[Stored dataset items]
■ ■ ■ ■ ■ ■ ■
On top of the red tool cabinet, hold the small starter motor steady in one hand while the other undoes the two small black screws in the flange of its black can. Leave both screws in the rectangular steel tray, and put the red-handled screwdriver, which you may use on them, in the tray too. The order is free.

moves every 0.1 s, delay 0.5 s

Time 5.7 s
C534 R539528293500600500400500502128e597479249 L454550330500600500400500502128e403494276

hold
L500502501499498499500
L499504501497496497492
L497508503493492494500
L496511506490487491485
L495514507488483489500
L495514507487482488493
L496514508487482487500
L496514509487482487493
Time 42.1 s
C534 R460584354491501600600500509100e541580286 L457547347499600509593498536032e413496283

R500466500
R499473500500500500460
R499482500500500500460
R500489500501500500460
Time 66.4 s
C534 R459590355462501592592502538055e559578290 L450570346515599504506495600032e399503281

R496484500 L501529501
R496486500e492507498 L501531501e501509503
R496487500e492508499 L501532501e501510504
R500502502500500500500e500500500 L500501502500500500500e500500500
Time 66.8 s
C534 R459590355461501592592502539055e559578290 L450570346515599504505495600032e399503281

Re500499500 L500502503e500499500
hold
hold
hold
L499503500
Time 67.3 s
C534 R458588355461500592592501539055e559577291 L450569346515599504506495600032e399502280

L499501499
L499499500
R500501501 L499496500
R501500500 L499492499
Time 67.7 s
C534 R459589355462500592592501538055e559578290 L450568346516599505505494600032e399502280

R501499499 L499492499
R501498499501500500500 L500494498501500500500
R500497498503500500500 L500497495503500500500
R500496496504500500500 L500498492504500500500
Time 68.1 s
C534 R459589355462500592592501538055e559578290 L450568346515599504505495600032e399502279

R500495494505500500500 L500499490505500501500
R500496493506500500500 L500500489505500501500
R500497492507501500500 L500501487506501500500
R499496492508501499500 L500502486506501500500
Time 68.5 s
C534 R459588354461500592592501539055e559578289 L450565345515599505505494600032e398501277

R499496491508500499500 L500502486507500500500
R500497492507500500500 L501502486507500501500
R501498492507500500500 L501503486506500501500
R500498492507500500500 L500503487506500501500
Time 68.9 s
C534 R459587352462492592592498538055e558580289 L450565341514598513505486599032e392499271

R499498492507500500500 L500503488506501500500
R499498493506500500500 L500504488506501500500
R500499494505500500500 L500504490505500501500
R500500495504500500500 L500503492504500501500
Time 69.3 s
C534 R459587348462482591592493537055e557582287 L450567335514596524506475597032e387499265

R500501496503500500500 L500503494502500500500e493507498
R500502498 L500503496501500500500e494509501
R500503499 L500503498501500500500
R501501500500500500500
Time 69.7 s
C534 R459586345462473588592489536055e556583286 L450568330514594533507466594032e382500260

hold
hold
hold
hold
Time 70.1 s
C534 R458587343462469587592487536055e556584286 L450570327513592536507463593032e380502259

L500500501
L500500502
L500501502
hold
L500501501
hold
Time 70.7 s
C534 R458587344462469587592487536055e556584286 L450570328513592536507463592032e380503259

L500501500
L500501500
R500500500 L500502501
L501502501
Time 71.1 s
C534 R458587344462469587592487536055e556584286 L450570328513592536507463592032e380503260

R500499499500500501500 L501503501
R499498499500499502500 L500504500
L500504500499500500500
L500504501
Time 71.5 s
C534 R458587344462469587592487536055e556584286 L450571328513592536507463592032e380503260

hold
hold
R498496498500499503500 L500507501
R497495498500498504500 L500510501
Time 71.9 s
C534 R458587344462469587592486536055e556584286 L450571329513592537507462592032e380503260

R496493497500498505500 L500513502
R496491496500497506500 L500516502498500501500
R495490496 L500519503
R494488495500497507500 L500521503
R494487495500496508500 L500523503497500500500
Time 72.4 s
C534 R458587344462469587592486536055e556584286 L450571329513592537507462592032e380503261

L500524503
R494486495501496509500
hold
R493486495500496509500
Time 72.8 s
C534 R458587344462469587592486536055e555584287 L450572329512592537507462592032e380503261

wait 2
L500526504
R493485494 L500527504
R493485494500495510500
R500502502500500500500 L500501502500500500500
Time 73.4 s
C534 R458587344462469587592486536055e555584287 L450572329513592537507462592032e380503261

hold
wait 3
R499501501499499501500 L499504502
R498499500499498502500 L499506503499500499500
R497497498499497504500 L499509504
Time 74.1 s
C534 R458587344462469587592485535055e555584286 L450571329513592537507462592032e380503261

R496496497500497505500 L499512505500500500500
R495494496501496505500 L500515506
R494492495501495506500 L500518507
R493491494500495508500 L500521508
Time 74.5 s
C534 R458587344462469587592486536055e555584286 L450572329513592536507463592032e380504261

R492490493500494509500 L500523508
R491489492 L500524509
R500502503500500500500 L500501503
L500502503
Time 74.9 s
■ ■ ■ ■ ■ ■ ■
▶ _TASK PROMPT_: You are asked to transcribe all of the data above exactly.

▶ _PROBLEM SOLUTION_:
On top of the red tool cabinet, hold the small starter motor steady in one hand while the other undoes the two small black screws in the flange of its black can. Leave both screws in the rectangular steel tray, and put the red-handled screwdriver, which you may use on them, in the tray too. The order is free.

moves every 0.1 s, delay 0.5 s

Time 5.7 s
C534 R539528293500600500400500502128e597479249 L454550330500600500400500502128e403494276

hold
L500502501499498499500
L499504501497496497492
L497508503493492494500
L496511506490487491485
L495514507488483489500
L495514507487482488493
L496514508487482487500
L496514509487482487493
Time 42.1 s
C534 R460584354491501600600500509100e541580286 L457547347499600509593498536032e413496283

R500466500
R499473500500500500460
R499482500500500500460
R500489500501500500460
Time 66.4 s
C534 R459590355462501592592502538055e559578290 L450570346515599504506495600032e399503281

R496484500 L501529501
R496486500e492507498 L501531501e501509503
R496487500e492508499 L501532501e501510504
R500502502500500500500e500500500 L500501502500500500500e500500500
Time 66.8 s
C534 R459590355461501592592502539055e559578290 L450570346515599504505495600032e399503281

Re500499500 L500502503e500499500
hold
hold
hold
L499503500
Time 67.3 s
C534 R458588355461500592592501539055e559577291 L450569346515599504506495600032e399502280

L499501499
L499499500
R500501501 L499496500
R501500500 L499492499
Time 67.7 s
C534 R459589355462500592592501538055e559578290 L450568346516599505505494600032e399502280

R501499499 L499492499
R501498499501500500500 L500494498501500500500
R500497498503500500500 L500497495503500500500
R500496496504500500500 L500498492504500500500
Time 68.1 s
C534 R459589355462500592592501538055e559578290 L450568346515599504505495600032e399502279

R500495494505500500500 L500499490505500501500
R500496493506500500500 L500500489505500501500
R500497492507501500500 L500501487506501500500
R499496492508501499500 L500502486506501500500
Time 68.5 s
C534 R459588354461500592592501539055e559578289 L450565345515599505505494600032e398501277

R499496491508500499500 L500502486507500500500
R500497492507500500500 L501502486507500501500
R501498492507500500500 L501503486506500501500
R500498492507500500500 L500503487506500501500
Time 68.9 s
C534 R459587352462492592592498538055e558580289 L450565341514598513505486599032e392499271

R499498492507500500500 L500503488506501500500
R499498493506500500500 L500504488506501500500
R500499494505500500500 L500504490505500501500
R500500495504500500500 L500503492504500501500
Time 69.3 s
C534 R459587348462482591592493537055e557582287 L450567335514596524506475597032e387499265

R500501496503500500500 L500503494502500500500e493507498
R500502498 L500503496501500500500e494509501
R500503499 L500503498501500500500
R501501500500500500500
Time 69.7 s
C534 R459586345462473588592489536055e556583286 L450568330514594533507466594032e382500260

hold
hold
hold
hold
Time 70.1 s
C534 R458587343462469587592487536055e556584286 L450570327513592536507463593032e380502259

L500500501
L500500502
L500501502
hold
L500501501
hold
Time 70.7 s
C534 R458587344462469587592487536055e556584286 L450570328513592536507463592032e380503259

L500501500
L500501500
R500500500 L500502501
L501502501
Time 71.1 s
C534 R458587344462469587592487536055e556584286 L450570328513592536507463592032e380503260

R500499499500500501500 L501503501
R499498499500499502500 L500504500
L500504500499500500500
L500504501
Time 71.5 s
C534 R458587344462469587592487536055e556584286 L450571328513592536507463592032e380503260

hold
hold
R498496498500499503500 L500507501
R497495498500498504500 L500510501
Time 71.9 s
C534 R458587344462469587592486536055e556584286 L450571329513592537507462592032e380503260

R496493497500498505500 L500513502
R496491496500497506500 L500516502498500501500
R495490496 L500519503
R494488495500497507500 L500521503
R494487495500496508500 L500523503497500500500
Time 72.4 s
C534 R458587344462469587592486536055e556584286 L450571329513592537507462592032e380503261

L500524503
R494486495501496509500
hold
R493486495500496509500
Time 72.8 s
C534 R458587344462469587592486536055e555584287 L450572329512592537507462592032e380503261

wait 2
L500526504
R493485494 L500527504
R493485494500495510500
R500502502500500500500 L500501502500500500500
Time 73.4 s
C534 R458587344462469587592486536055e555584287 L450572329513592537507462592032e380503261

hold
wait 3
R499501501499499501500 L499504502
R498499500499498502500 L499506503499500499500
R497497498499497504500 L499509504
Time 74.1 s
C534 R458587344462469587592485535055e555584286 L450571329513592537507462592032e380503261

R496496497500497505500 L499512505500500500500
R495494496501496505500 L500515506
R494492495501495506500 L500518507
R493491494500495508500 L500521508
Time 74.5 s
C534 R458587344462469587592486536055e555584286 L450572329513592536507463592032e380504261

R492490493500494509500 L500523508
R491489492 L500524509
R500502503500500500500 L500501503
L500502503
Time 74.9 s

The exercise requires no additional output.